“We are All Anti-Establishment Now”! By Richard Miller (Somewhere in Europe)
Is "Anti-Establishment Rhetoric" Now a 'Far-Right' Offence?" is a question asked and answered by Mick Hume, regarding the present situation in the UK, where the ultra-woke Labor government is emptying jails of violent criminals to put in their place White protesters, some of whom merely re-posted social media material. As noted:
"An Englishman who the judge condemned as a "keyboard warrior" has been jailed for three years for posts he made on Twitter/X during the recent UK riots. When Wayne O'Rourke from Lincoln first appeared in court, the BBC reported that prosecutors alleged his posts contained "anti-Muslim and anti-establishment rhetoric." While the anti-Muslim rhetoric has for some time been a near hanging offence, it is somewhat new to be prosecuted for "anti-establishment rhetoric." What about all the Marxist books at universities such as Oxford and Cambridge which advocate revolution, or neo-Marxist academics working away at universities across the UK for the same end? No, it is only Whites from the Right that are punished in this way.

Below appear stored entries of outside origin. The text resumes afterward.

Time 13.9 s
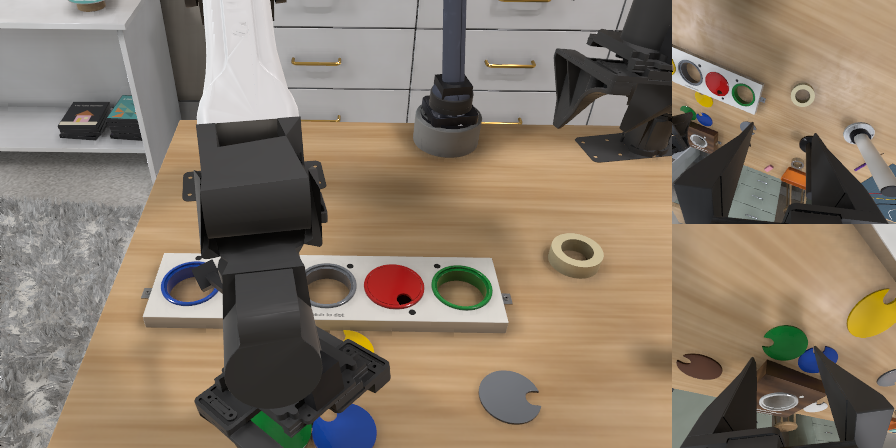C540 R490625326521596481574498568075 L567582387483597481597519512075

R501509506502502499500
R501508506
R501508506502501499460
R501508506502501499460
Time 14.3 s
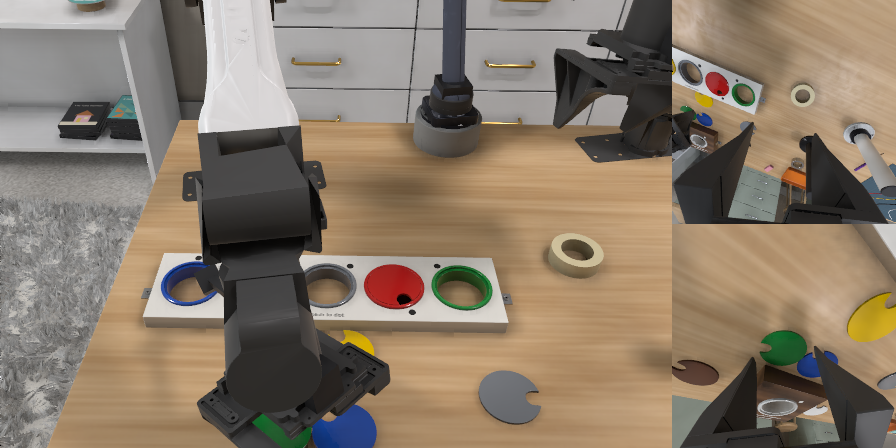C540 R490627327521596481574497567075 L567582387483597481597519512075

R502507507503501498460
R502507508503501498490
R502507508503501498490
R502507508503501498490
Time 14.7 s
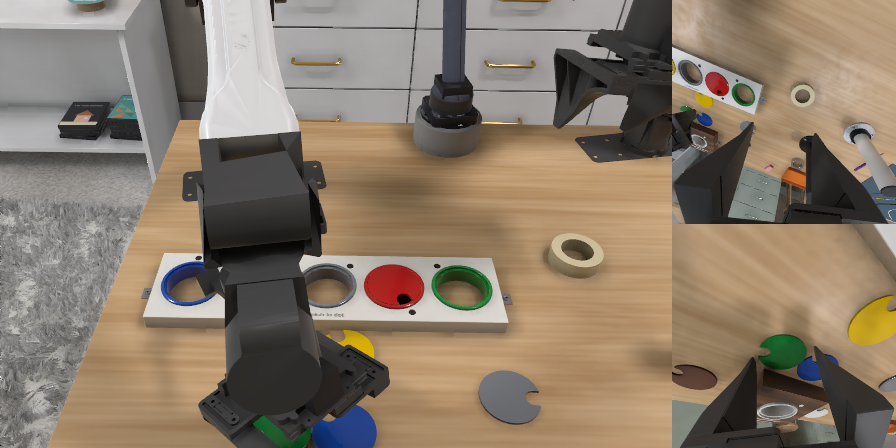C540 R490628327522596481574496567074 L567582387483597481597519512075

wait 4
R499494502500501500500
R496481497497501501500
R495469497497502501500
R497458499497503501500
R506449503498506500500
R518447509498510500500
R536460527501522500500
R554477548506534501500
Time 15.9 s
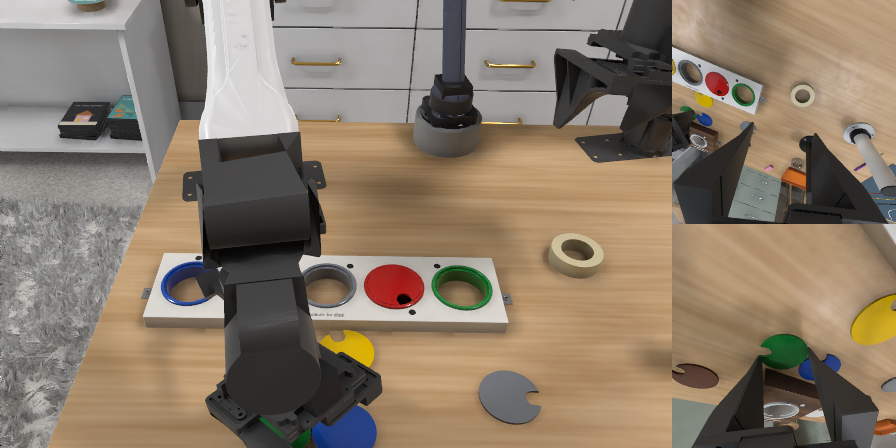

"Nonetheless, the state's careful coupling of "anti-Muslim and anti-establishment rhetoric" in court is a new political landmark. It captures the way in which the authorities, from Keir Starmer's Labour government downwards, are exploiting the thuggish antics of a few 'far-right' rioters to try to outlaw any criticism of the Westminster elites' disastrous policies on everything from mass immigration to law and order.
By equating anti-migrant and anti-establishment feeling, they have somehow twisted the public's anger over the brutal murder of three working class girls in Southport to tar the working classes as racist 'Islamophobes' who must be censored if not incarcerated."
This is a whole new level of woke Leftist tyranny. And it was not just people physically present at the riots; police worked overtime to find Whites who had posted criticisms on social media, and they too were subjected to the show trials. As polls are showing that 34 percent of the British public, more than the percentage who voted for Starmer, see immigration as a major problem, the Labor strategy is to make one third of the population potential criminals.
Thus, I could not agree more with this conclusion: "Some conservatives may feel rather uncomfortable with being put in the radical, anti-establishment camp today. Yet it's important to recognise that the ruling leftist establishment—"a group in a society exercising power and influence and resisting change," just as the traditional establishment once did—is on the other side of the battlelines in everything from the crucial fight for free speech to the wider culture wars.
Anybody who wants to change the direction in which British and European society is heading, and stand up for free speech and democracy, needs to ignore their 'far-right' name-calling and declare that we are all anti-establishment now."
If opposing mass immigration is racist, then we are all racists now!